Tuesday, September 11, 2012

We are more alike than different!



“Your task is not to seek for love,
but merely to seek and find
all the barriers within yourself
that you have built against it.”
- Jalal ad-Din Muhammad Rumi

I remember September 11th like it was yesterday.  I was a student at the American University campus in Washington D.C.  As students hovered over the small television watching the twin towers fall, tears rolled down my face.  “Utter cruelty” I thought to myself.  More difficult was the realization that this vicious act was done by “Muslims”.  

“This simply can’t be” I thought to myself, no person of faith can deliberately kill in the name of God! But then again, history is full of stories of “religious” Christians, Muslims, Hindus and Jewish people killing innocent civilians in the name of “God”.  

While majority of Muslims condemned the 9/11 attacks, unfortunately many Americans continued to view Muslims not Al-Qaeda as the enemy.  


Last July, I was in Abyan province in Yemen, and I visited families of civilian casualties of the “War on Terror”.  These families had nothing to do with Al-Qaeda or the Yemeni military, yet US drones and Yemeni aircraft hit their homes and killed or wounded their family members.  

Hearing their stories, and seeing the photos of those killed reminded me of that feeling I had when I saw the plane hit the twin towers.  Once again I felt horrified and thought to myself “Utter cruelty”.

The effects of the global war on terror are far reaching.  No matter who the perpetrator is, murder and death of civilians can not be justified.  Every individual that was killed unjustly should be honored, and their tragedy remembered.  Simultaneously, the politics that indiscriminately kills innocent people should be criticized. This policy is counter-productive and fuels hates and keeps societies in a cycle of violence. 

The anti-American sentiment that is rising in Yemen, reminds me of the anti-Islam sentiment that swept and continues to spread in the U.S.  These reactionary feelings are a product of internalizing political differences and forgetting the humanity that we share. 

The policies of the “War on Terror” are often very divisive.
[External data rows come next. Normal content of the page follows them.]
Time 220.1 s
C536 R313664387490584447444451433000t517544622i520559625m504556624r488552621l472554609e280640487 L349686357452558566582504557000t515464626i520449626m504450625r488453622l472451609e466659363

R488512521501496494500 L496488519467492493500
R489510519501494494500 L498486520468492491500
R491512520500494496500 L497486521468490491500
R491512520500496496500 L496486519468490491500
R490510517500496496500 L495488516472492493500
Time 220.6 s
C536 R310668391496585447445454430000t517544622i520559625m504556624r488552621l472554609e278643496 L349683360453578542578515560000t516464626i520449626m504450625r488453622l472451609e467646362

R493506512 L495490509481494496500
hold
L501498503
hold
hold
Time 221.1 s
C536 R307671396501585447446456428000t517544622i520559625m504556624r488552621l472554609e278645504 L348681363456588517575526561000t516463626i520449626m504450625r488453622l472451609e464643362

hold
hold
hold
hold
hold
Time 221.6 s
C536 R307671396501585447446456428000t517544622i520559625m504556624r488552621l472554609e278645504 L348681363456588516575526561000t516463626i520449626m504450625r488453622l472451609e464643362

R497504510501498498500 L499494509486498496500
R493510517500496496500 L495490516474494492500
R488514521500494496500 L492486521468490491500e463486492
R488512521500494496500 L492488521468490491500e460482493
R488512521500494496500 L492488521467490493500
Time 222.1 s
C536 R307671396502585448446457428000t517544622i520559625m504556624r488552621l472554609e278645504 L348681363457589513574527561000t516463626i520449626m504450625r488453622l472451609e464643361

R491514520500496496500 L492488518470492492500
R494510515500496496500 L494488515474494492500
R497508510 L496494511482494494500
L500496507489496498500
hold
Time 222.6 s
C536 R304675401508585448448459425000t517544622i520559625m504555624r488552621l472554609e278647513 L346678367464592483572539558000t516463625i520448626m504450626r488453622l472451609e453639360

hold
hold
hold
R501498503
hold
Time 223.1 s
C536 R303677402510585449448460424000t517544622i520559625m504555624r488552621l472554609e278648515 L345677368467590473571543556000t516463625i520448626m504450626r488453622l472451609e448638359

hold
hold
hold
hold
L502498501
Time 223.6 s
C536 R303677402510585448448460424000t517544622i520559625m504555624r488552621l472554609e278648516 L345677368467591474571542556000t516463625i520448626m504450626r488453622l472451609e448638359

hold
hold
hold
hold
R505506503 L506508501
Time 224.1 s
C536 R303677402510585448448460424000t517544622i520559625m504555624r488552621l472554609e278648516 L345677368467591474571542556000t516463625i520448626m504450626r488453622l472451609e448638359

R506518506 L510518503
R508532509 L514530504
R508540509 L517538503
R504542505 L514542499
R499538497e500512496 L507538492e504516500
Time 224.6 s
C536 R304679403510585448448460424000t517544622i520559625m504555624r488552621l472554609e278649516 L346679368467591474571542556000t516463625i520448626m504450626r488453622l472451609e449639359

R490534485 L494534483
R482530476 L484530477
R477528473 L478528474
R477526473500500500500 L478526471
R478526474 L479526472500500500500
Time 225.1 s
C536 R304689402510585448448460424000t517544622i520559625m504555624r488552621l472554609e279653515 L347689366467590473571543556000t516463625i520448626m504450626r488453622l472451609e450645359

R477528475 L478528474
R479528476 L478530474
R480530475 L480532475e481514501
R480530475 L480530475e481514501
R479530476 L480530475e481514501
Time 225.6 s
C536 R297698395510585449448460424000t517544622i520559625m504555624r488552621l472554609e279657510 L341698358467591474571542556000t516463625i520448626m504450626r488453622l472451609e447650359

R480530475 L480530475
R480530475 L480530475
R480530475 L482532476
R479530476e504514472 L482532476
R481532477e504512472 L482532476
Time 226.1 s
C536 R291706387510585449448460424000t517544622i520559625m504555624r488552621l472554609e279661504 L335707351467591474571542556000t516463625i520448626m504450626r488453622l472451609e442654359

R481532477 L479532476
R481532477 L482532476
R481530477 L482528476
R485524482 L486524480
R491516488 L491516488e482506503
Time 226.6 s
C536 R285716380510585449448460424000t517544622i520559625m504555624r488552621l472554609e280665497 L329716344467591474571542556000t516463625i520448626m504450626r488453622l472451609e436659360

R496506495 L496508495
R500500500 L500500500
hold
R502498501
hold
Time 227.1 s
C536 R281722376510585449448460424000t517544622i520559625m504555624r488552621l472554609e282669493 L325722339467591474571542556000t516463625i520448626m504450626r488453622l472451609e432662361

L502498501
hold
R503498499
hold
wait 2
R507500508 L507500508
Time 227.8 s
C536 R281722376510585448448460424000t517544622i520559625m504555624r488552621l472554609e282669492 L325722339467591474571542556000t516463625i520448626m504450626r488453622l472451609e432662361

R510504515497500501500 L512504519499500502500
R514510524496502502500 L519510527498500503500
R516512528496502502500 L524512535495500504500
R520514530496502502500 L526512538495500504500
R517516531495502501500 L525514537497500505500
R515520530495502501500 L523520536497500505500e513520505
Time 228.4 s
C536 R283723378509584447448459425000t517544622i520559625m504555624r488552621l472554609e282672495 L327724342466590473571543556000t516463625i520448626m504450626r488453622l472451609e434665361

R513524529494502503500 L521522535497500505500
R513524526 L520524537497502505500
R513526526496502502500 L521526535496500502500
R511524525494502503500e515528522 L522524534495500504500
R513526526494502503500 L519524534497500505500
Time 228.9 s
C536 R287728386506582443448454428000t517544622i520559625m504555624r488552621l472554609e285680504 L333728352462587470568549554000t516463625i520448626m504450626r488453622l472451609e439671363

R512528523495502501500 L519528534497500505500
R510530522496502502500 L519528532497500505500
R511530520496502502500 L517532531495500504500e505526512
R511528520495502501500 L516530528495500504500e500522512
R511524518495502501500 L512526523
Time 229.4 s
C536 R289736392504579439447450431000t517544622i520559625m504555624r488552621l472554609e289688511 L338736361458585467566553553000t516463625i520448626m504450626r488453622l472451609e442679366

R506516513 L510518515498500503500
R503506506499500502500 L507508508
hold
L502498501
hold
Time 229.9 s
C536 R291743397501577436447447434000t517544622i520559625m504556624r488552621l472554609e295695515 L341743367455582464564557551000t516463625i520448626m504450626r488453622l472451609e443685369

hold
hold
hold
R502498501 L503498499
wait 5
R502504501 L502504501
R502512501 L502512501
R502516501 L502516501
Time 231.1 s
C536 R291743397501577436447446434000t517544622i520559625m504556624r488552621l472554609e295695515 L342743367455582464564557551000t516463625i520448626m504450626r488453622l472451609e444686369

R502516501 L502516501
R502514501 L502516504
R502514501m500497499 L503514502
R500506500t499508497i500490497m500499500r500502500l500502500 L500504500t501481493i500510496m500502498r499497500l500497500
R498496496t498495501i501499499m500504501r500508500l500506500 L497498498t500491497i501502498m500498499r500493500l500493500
And helps promote hatred, and continues the cycle of violence.   The War on Terror has also made my job of trying to “bridge the gap” between “East & West” a more difficult one.  
  
While I am very vocal about my concerns regarding both the policies of the Yemeni and American government, visa-vi the “War on Terror”, I am also very vocal that politics is one thing, human beings are another.  We should not put both in one camp. 

As a person who spent a significant amount of my life in both worlds (US & Yemen) I find it easy to float between one or the other.  In each place I go, I attempt to deconstruct some of the images people have of the OTHER. 

For example, in Yemen I tell people stories about Muslims in America who didn’t have a mosque near by, so members of a church offered them space to perform Friday prayer there. Then I watch their shocked eyes.  It seems what I said was jaw-dropping.  So I continue: “America is not only what you see in Hollywood movies.”  

In the US, I tell people how Yemenis love to host foreigners and despite misconceptions, majority of Yemenis do not like AQAP.  Again I see people’s jaws drop from shock.  I continue: “Yemen is not only what you read about in your news feed”.

We can not let politicians drive us away from our shared humanity. 
 We need to remember that we are more alike than different.  As a reminder of that, here are 10 silly facts to remind us of our similarities:

 1. Both countries have talented sportsmen with skills for high jumping.  In Yemen the camel jumping tradition, and in the US the “slam dunking” tradition.  
camel jumping sport, from http://www.smithsonianmag.com/people-places/The-Sport-of-Camel-Jumping.html
Slam dunking in the US
 
2.  Both countries have very low percentage of women in Parliament/Congress.  Women hold 90, or 16.8%, of the 535 seats in the 112th US Congress — 17, or 17.0%, of the 100 seats in the Senate and 73, or 16.8%, of the 435 seats in the House of Representatives.[1]  In Yemen the number of women  in parliament fell from 11 in 1993 to only 1 in 2003. (but there is a high chance it will increase to 30% with a quota that women are currently pushing for).

3.  Both countries love their STARS. Starbuger in Yemen and Starbucks in the U.S.

4.  The death penalty is legal in both countries.  And large groups in the population support the death penalty, despite the efforts of human rights activists for reform.

5.  Both societies have their own popular political satire show.  Daily Show in the US, Aakis Khat (against the Current) in Yemen.    
6.     Average citizens in both countries are very friendly and very welcoming.

7.     In both countries the Military Budget as percentage of GDP is very high: US its 4.060%, Yemen 6.600% [2]

8.  Both societies love movies.  Hollywood makes movies, Yemenis sell the latest movies in every corner, sometimes before they’re even released in the U.S.!

9. In both countries, if you have money you can get proper health care, if you don't, your screwed.